Carburant : combien vous coûte vraiment la flambée des prix depuis le début du conflit au Moyen-Orient ?

Clara Lemelin - Photo de profil - livepeople
Par Clara
3 Minutes de Lecture
Depuis fin février 2026, les prix à la pompe ont bondi en France à cause du conflit au Moyen-Orient et du blocage du détroit d'Ormuz.

Depuis fin février 2026, les prix à la pompe ont pris un sacré coup de chaud. Entre la guerre au Moyen-Orient et le blocage du détroit d’Ormuz, les automobilistes français font face à une hausse brutale qu’ils n’avaient pas vu venir aussi vite. Concrètement, ça donne quoi dans le portefeuille ?

Des chiffres qui font mal au moment de faire le plein

En une semaine à peine après le début des frappes, le SP95-E10 a grimpé de 10 centimes et le gazole de 26 centimes. Ça peut sembler anodin, mais sur un plein de 50 litres, c’est environ 5 euros de plus pour l’essence et carrément 13 euros pour le diesel. Et ça, c’était juste la première semaine.

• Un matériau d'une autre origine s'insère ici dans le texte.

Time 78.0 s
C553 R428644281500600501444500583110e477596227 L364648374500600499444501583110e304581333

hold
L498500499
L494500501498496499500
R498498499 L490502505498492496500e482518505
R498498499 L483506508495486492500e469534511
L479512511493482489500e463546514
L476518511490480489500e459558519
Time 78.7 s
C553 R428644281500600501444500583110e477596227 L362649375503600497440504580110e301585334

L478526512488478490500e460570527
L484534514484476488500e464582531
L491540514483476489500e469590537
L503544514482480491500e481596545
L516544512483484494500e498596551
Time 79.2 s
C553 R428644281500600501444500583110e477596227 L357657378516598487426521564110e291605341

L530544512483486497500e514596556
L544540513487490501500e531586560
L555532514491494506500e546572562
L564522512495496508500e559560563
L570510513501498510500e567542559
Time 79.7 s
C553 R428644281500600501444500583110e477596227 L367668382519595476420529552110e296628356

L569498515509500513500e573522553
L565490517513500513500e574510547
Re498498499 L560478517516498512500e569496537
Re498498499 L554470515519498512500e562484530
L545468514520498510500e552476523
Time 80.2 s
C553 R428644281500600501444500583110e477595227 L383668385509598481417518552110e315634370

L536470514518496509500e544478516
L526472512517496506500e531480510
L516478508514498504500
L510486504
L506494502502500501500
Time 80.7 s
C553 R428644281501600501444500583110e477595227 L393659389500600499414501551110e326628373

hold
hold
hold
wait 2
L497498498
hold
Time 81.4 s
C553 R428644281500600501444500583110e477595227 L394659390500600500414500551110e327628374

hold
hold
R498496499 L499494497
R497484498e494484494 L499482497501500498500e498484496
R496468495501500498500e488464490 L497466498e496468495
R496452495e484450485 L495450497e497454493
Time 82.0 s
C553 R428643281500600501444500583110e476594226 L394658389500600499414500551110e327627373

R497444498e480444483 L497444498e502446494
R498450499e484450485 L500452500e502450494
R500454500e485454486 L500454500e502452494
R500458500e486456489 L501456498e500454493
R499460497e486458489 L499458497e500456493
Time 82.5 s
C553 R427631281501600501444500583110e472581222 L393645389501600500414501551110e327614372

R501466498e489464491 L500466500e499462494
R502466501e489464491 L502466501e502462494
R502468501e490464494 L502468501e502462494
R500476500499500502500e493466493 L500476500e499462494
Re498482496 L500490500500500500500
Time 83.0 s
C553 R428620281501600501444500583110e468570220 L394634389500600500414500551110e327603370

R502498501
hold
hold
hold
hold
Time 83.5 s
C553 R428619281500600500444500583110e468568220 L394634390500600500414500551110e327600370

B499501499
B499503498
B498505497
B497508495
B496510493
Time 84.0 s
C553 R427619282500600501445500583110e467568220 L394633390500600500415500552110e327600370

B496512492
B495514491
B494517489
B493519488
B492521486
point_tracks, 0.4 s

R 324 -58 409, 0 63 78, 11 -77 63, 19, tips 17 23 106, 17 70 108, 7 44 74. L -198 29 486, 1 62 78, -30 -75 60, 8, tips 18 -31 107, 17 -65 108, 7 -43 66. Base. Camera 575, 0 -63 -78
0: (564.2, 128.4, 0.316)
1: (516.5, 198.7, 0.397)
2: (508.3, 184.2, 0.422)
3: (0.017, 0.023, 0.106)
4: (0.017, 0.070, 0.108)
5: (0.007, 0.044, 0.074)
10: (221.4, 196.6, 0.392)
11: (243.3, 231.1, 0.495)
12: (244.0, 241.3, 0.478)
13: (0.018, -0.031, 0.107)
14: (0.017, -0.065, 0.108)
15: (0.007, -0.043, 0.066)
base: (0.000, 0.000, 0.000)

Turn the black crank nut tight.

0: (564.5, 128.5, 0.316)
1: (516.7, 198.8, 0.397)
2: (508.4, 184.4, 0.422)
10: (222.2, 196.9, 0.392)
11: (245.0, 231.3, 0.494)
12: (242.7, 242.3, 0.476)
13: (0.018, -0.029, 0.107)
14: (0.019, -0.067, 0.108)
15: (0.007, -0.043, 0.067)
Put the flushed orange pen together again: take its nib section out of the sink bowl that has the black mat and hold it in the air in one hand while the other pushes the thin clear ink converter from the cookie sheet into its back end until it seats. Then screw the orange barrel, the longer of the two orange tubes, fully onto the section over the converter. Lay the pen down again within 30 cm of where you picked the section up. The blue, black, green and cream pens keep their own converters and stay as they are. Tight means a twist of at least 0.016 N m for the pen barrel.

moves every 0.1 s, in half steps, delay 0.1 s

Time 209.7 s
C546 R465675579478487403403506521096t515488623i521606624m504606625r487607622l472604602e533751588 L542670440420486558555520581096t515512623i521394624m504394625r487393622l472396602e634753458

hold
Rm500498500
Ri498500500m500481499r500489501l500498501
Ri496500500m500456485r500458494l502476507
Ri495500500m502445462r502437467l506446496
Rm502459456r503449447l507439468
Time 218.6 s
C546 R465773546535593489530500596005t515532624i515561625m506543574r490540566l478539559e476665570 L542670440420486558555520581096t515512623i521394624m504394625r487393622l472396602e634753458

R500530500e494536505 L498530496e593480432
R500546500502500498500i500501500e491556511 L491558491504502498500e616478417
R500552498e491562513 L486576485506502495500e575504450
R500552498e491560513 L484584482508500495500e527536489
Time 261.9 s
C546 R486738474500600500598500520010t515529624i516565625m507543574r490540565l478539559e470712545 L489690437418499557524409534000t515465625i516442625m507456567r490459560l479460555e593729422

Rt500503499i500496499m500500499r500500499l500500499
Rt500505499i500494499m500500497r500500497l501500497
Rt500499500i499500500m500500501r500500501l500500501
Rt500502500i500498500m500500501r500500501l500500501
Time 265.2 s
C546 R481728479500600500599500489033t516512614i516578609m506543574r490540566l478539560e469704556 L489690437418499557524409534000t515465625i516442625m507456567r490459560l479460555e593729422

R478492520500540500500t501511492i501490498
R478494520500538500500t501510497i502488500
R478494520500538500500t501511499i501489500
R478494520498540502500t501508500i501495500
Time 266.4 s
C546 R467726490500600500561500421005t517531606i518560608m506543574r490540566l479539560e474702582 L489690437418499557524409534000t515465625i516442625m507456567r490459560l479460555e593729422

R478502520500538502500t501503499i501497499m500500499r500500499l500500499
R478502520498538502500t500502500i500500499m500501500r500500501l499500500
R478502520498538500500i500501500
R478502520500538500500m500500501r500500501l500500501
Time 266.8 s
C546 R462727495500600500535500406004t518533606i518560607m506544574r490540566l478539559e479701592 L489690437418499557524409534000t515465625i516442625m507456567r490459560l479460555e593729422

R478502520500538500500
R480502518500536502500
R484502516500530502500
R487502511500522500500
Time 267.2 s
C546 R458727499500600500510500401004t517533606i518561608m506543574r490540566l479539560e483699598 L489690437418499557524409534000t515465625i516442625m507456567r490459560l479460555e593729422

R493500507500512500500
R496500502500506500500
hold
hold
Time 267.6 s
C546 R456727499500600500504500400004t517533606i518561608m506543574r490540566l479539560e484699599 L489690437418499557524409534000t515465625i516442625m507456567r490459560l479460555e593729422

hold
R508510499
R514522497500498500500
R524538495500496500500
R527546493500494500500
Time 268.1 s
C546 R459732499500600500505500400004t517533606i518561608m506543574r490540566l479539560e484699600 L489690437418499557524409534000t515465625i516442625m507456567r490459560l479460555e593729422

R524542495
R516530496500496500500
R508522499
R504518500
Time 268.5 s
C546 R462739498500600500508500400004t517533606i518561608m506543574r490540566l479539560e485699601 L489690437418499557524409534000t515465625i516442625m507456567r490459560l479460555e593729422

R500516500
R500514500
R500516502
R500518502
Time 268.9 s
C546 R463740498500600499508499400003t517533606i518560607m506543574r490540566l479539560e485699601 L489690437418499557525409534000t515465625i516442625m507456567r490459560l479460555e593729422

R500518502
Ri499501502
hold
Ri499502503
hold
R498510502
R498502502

Mi-mars, le gazole dépassait en moyenne 2,08 euros le litre. Dans certaines stations des Deux-Sèvres, il frôlait même les 3 euros. Le SP95, lui, se stabilisait autour de 1,95 euro. Des niveaux qui rappellent douloureusement 2022 au début de la guerre en Ukraine, quand tout le monde faisait la queue pour « attraper » l’essence à 1,70 euro.

Ce que ça représente sur un mois pour une famille française

Un automobiliste rencontré à Lille résumait bien la situation : avec deux voitures, son budget carburant tourne déjà autour de 300 euros par mois. Avec une hausse de 20 à 30 % intégrée, on parle de 60 à 90 euros supplémentaires chaque mois. Pas rien.

CarburantPrix avant conflit (fin février)Prix mi-mars 2026Hausse sur 50L
SP95-E10~1,72 €/L~1,95 €/L+11,50 €
Gazole~1,75 €/L~2,08 €/L+16,50 €
SP98~1,75 €/L~1,82 €/L+3,50 €

Pourquoi le gazole trinque plus que l’essence ?

L’IFPEN (IFP Energies nouvelles) a fourni une explication technique intéressante : les bruts du Golfe persique, désormais bloqués ou détournés, sont des pétroles lourds, parfaits pour produire du gazole et du kérosène. Le brut américain disponible en remplacement, lui, est plus léger, et sert surtout à fabriquer de l’essence. Résultat, il y a peu d’alternatives à court terme pour le diesel, ce qui fait grimper son prix encore plus vite.

Et l’IFPEN prévoit que le baril pourrait avoisiner 130 dollars d’ici mai. Si ça se confirme… on n’a peut-être pas encore vu le pire.

Qui profite vraiment de cette flambée ?

Michel-Édouard Leclerc a mis les pieds dans le plat : ce ne sont pas les stations-service ni les distributeurs comme Leclerc, U ou Intermarché qui se font des marges indues. Les vraies hausses viennent des raffineurs, Total, BP, Avia en tête. La « bulle spéculative d’anticipation », comme il l’appelle, se forme très en amont, avant même que le carburant n’arrive à la pompe. Et les contrôles de la DGCCRF ont d’ailleurs révélé qu’une station sur six affichait des anomalies tarifaires.

Le porte-parole des pétroliers lui-même reconnaît que la marge brute de raffinage est « atypique » en ce moment. Mais il promet que ça ne durera pas. Facile à dire quand on n’est pas celui qui passe à la caisse…

Ce que vous pouvez faire concrètement

Face à cette situation, quelques réflexes peuvent aider à limiter la casse :

  • Comparer les prix sur prix-carburants.gouv.fr avant de faire le plein, les écarts entre stations peuvent dépasser 20 centimes
  • Préférer les stations de grandes surfaces (Leclerc, Intermarché, Système U restent souvent les moins chères)
  • Adopter une conduite plus souple : réduire sa vitesse sur autoroute de 130 à 110 km/h peut diminuer la consommation de 20 %
  • Signaler toute anomalie de prix via la plateforme Signal Conso

Les recherches sur les voitures électriques ont bondi de 75 % depuis le début du conflit. Ironique, non ? Une guerre à l’autre bout du monde qui finit par accélérer la transition énergétique en France. Pas vraiment la manière dont on aurait aimé y arriver, mais voilà.

Le gouvernement a pour l’instant refusé de baisser les taxes sur le carburant, préférant des mesures de soutien à la trésorerie pour les pêcheurs et les transporteurs. Pour les particuliers, la réponse officielle reste : « Tout dépendra de la durée du conflit. » Ce qui ne rassure pas vraiment au moment de passer à la caisse.